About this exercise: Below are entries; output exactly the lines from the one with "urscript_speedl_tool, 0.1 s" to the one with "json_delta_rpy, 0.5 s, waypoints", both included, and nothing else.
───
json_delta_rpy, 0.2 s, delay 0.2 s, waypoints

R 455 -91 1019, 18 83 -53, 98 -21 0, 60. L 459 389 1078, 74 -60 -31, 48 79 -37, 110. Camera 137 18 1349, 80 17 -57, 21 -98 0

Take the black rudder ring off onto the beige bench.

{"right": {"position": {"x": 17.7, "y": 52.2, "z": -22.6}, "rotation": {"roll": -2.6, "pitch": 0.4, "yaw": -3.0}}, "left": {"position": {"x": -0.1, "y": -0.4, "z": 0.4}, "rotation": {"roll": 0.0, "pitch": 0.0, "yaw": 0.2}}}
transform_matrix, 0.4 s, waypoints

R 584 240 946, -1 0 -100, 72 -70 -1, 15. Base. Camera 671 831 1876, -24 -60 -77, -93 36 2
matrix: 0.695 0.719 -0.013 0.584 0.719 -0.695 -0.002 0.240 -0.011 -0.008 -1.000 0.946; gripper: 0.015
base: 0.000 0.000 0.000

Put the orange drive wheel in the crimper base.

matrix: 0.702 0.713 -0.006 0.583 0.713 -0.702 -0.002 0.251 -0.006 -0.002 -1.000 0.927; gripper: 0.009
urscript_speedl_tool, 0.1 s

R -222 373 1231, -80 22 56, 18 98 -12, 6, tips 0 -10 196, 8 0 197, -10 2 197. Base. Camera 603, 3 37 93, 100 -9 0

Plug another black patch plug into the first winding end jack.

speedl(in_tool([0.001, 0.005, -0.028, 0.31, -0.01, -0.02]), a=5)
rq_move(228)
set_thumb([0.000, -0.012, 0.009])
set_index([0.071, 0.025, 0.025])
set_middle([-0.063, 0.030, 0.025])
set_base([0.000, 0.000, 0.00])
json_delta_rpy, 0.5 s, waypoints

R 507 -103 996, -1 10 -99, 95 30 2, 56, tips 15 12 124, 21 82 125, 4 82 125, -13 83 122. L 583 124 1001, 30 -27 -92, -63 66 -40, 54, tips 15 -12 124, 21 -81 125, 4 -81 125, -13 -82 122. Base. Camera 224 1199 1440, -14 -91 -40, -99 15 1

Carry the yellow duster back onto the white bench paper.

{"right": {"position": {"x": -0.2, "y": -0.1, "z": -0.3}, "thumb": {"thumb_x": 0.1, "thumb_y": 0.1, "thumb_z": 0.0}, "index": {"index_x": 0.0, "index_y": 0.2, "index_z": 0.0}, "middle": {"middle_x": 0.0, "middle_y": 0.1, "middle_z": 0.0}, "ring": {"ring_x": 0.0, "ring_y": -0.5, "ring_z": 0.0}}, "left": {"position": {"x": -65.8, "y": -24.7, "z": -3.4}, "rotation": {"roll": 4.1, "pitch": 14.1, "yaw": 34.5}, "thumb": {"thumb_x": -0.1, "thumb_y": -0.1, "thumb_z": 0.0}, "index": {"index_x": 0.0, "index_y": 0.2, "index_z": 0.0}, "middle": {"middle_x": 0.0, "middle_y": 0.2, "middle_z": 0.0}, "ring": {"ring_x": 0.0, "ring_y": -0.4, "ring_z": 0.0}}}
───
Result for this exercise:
urscript_speedl_tool, 0.1 s

R -222 373 1231, -80 22 56, 18 98 -12, 6, tips 0 -10 196, 8 0 197, -10 2 197. Base. Camera 603, 3 37 93, 100 -9 0

Plug another black patch plug into the first winding end jack.

speedl(in_tool([0.001, 0.005, -0.028, 0.31, -0.01, -0.02]), a=5)
rq_move(228)
set_thumb([0.000, -0.012, 0.009])
set_index([0.071, 0.025, 0.025])
set_middle([-0.063, 0.030, 0.025])
set_base([0.000, 0.000, 0.00])
json_delta_rpy, 0.5 s, waypoints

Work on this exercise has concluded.